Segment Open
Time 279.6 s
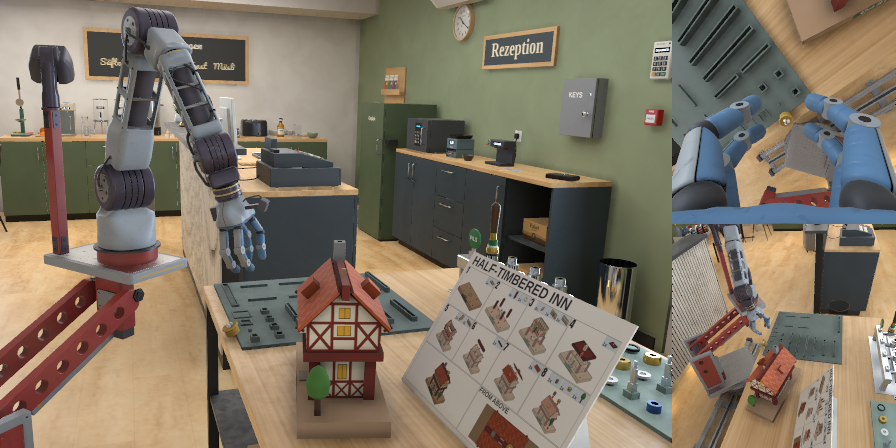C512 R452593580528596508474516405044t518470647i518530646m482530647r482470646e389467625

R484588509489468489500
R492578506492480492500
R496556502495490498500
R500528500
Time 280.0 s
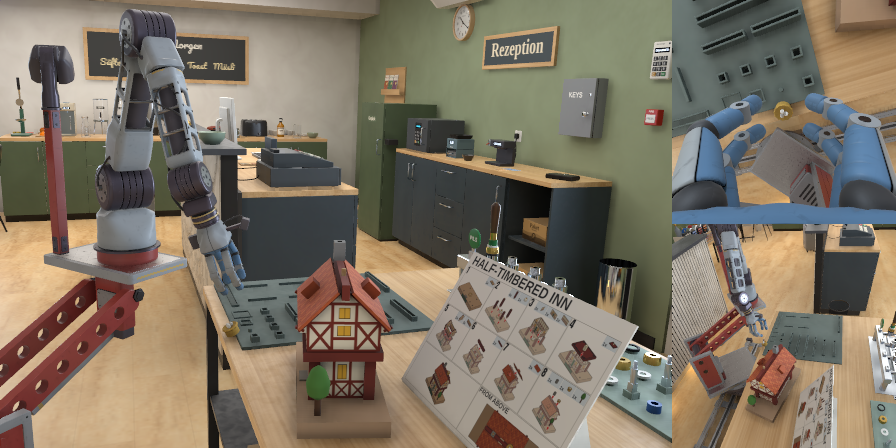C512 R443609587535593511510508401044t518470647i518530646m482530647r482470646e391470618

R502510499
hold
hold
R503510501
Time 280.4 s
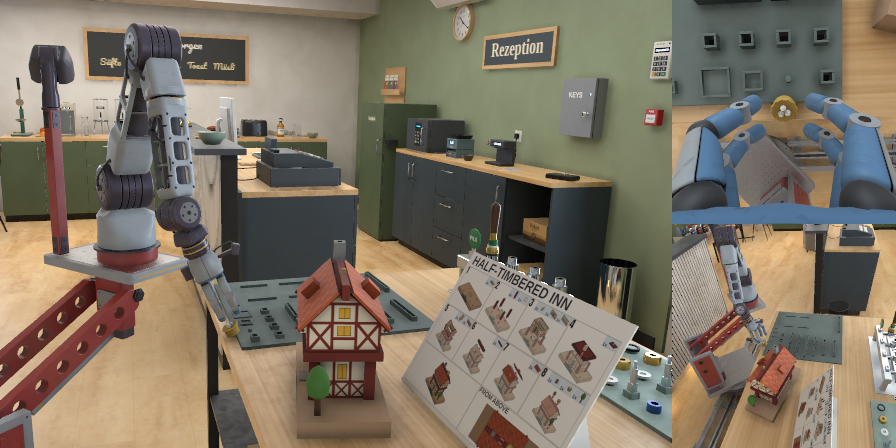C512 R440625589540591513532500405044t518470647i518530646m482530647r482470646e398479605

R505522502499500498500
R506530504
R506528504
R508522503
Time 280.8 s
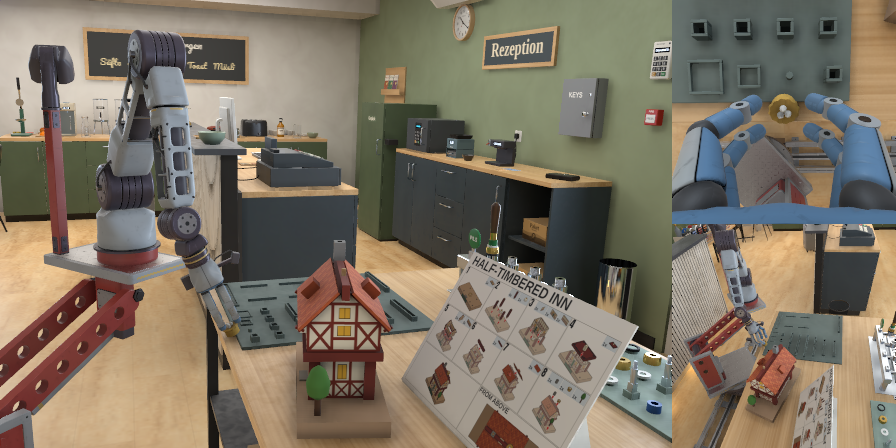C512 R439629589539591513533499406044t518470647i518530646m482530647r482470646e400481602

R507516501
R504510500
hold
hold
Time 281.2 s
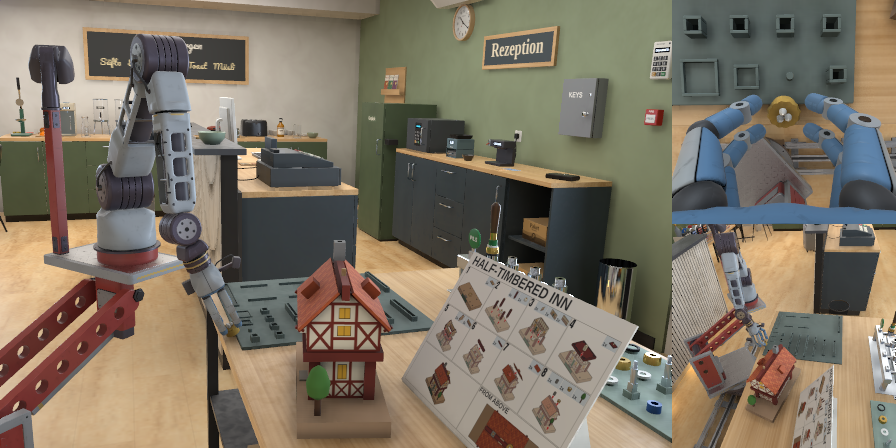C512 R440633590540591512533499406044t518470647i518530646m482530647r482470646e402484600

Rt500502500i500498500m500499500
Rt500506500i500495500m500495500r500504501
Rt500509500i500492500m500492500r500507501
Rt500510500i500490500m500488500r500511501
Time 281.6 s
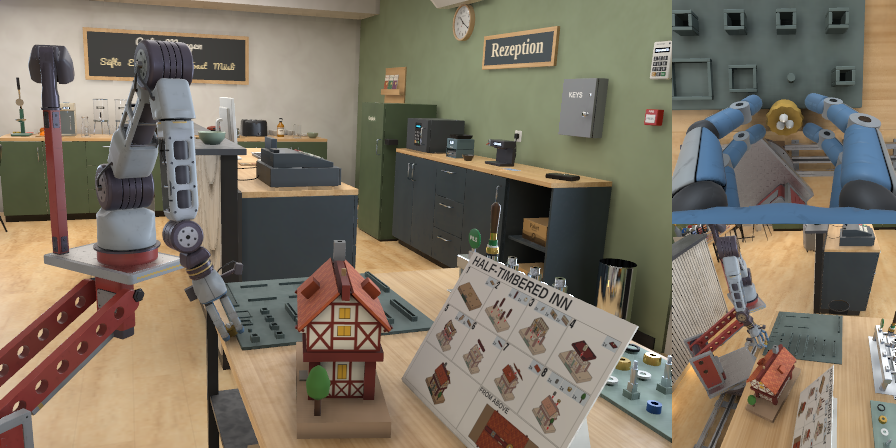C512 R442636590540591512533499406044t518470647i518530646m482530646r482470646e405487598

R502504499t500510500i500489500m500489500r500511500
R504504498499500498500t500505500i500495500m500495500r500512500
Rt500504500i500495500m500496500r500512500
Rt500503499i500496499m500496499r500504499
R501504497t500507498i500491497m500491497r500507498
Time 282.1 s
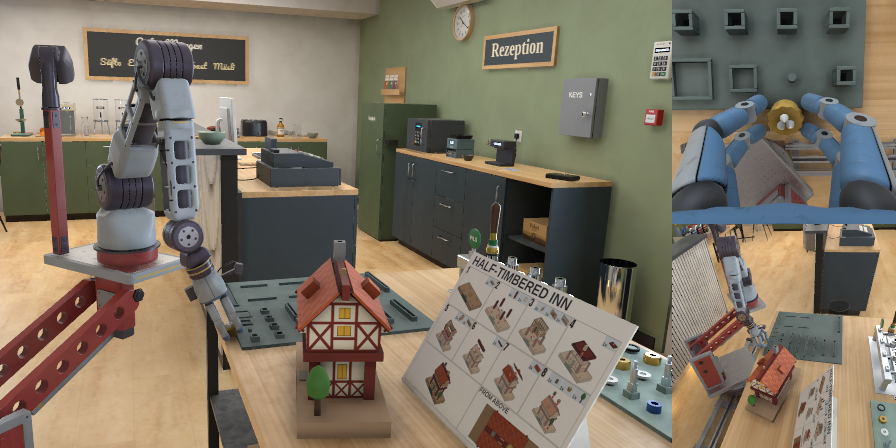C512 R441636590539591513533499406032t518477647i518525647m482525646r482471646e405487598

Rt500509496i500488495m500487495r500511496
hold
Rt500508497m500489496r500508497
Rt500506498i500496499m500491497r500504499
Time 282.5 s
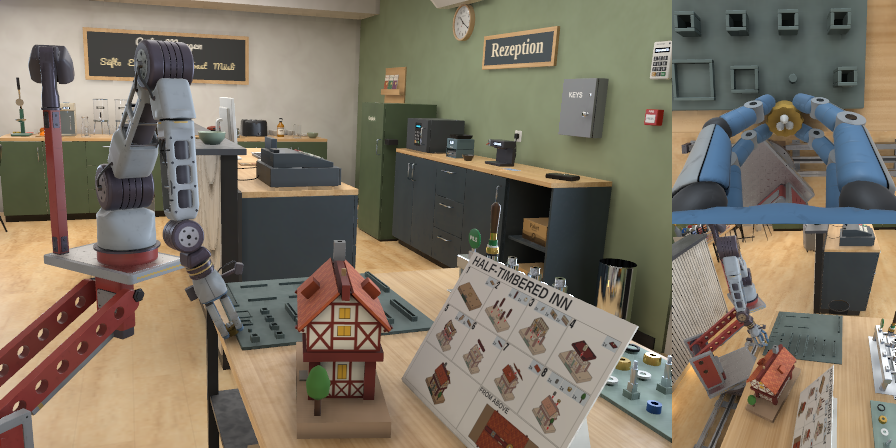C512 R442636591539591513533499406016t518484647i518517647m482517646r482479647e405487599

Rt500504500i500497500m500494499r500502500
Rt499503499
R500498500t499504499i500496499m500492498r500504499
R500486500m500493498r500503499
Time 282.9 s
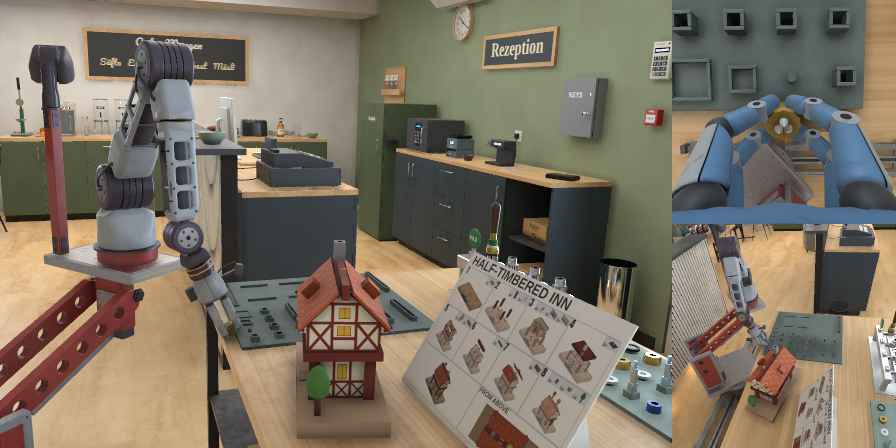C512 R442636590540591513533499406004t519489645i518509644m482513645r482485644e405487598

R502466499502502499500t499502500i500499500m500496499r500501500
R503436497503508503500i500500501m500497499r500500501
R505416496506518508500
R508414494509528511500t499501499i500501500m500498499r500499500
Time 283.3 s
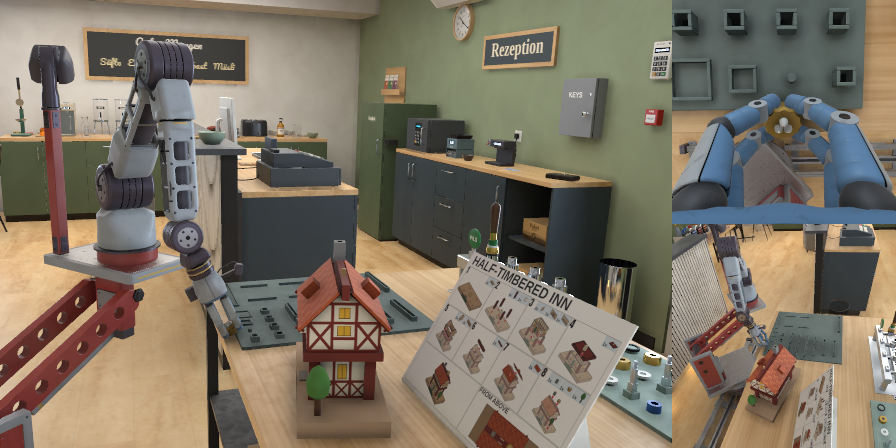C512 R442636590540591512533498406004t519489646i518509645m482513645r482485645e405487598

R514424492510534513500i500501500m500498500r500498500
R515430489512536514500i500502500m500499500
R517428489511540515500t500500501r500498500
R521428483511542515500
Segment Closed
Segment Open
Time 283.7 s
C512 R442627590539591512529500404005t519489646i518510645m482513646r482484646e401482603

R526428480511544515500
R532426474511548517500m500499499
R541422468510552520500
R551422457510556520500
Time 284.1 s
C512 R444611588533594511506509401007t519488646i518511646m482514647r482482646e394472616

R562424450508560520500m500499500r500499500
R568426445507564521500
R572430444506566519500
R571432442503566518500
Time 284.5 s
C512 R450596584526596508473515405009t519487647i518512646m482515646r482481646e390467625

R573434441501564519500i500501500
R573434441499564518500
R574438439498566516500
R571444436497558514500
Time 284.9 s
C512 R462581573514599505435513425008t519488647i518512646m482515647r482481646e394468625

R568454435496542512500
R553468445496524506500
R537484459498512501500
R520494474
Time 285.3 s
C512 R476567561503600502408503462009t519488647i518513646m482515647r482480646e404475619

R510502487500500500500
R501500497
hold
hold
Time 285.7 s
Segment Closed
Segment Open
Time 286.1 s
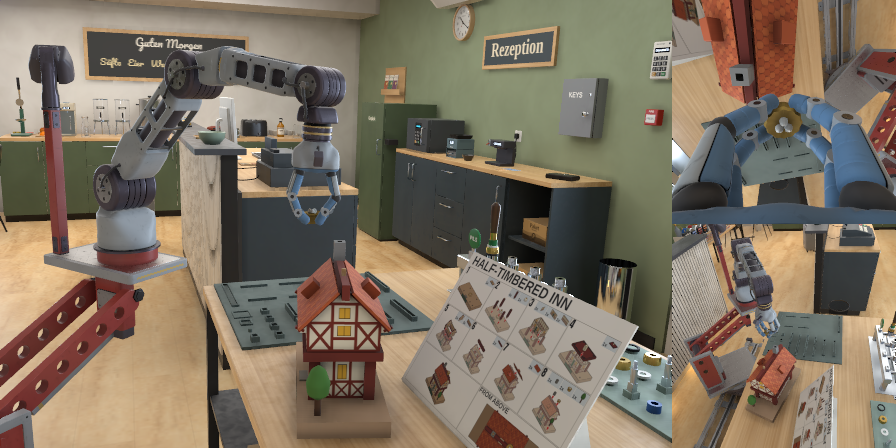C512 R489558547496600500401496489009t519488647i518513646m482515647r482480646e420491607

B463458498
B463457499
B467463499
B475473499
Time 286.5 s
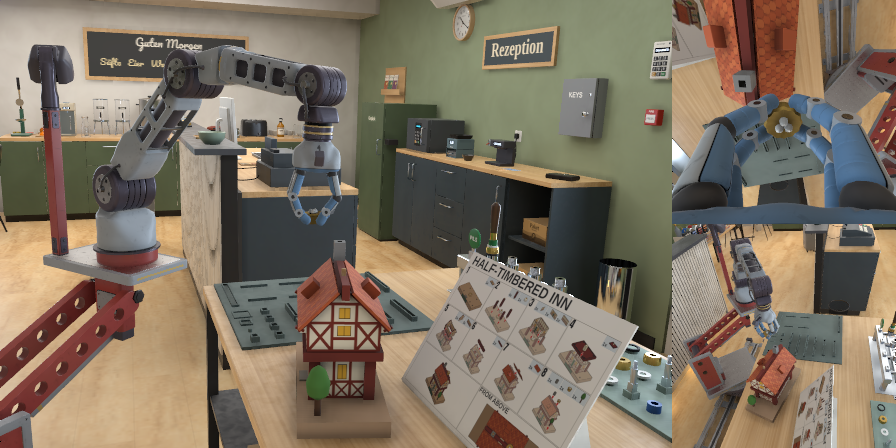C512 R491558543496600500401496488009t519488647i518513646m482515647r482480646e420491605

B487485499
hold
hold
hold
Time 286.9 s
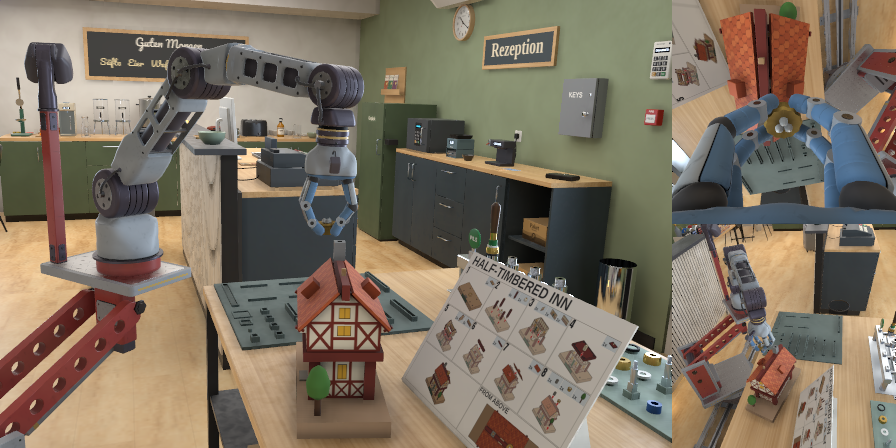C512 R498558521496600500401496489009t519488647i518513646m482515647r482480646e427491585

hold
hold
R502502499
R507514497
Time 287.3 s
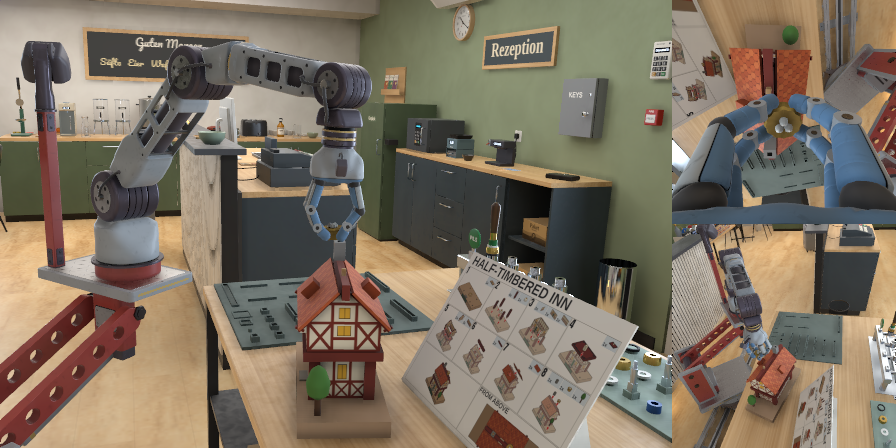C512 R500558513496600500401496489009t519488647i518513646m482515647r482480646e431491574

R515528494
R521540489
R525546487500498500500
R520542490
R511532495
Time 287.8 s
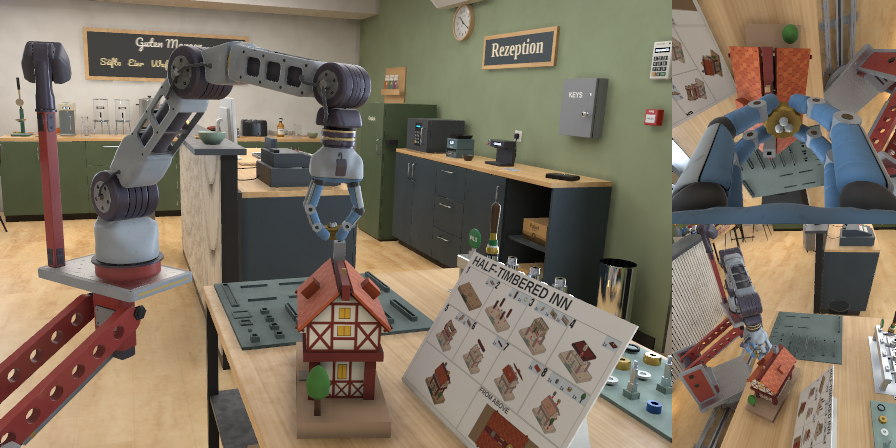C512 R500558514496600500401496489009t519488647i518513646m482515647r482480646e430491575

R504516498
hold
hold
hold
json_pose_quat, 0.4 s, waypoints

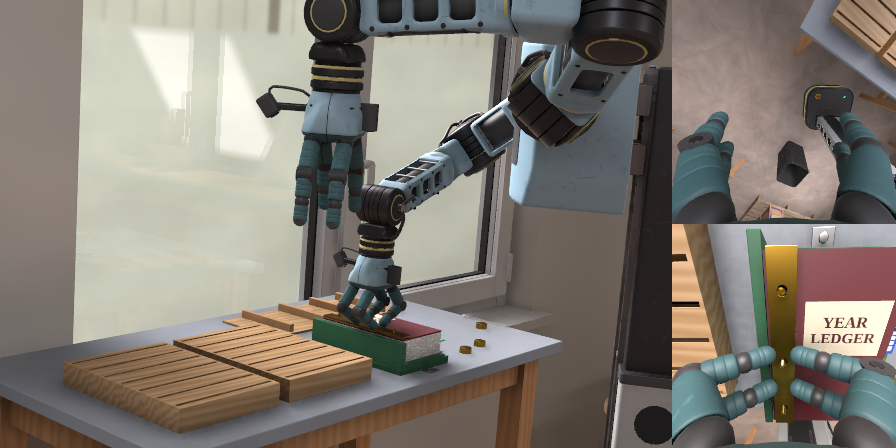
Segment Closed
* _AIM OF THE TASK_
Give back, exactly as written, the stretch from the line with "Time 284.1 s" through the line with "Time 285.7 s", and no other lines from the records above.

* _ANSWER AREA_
Time 284.1 s
C512 R444611588533594511506509401007t519488646i518511646m482514647r482482646e394472616

R562424450508560520500m500499500r500499500
R568426445507564521500
R572430444506566519500
R571432442503566518500
Time 284.5 s
C512 R450596584526596508473515405009t519487647i518512646m482515646r482481646e390467625

R573434441501564519500i500501500
R573434441499564518500
R574438439498566516500
R571444436497558514500
Time 284.9 s
C512 R462581573514599505435513425008t519488647i518512646m482515647r482481646e394468625

R568454435496542512500
R553468445496524506500
R537484459498512501500
R520494474
Time 285.3 s
C512 R476567561503600502408503462009t519488647i518513646m482515647r482480646e404475619

R510502487500500500500
R501500497
hold
hold
Time 285.7 s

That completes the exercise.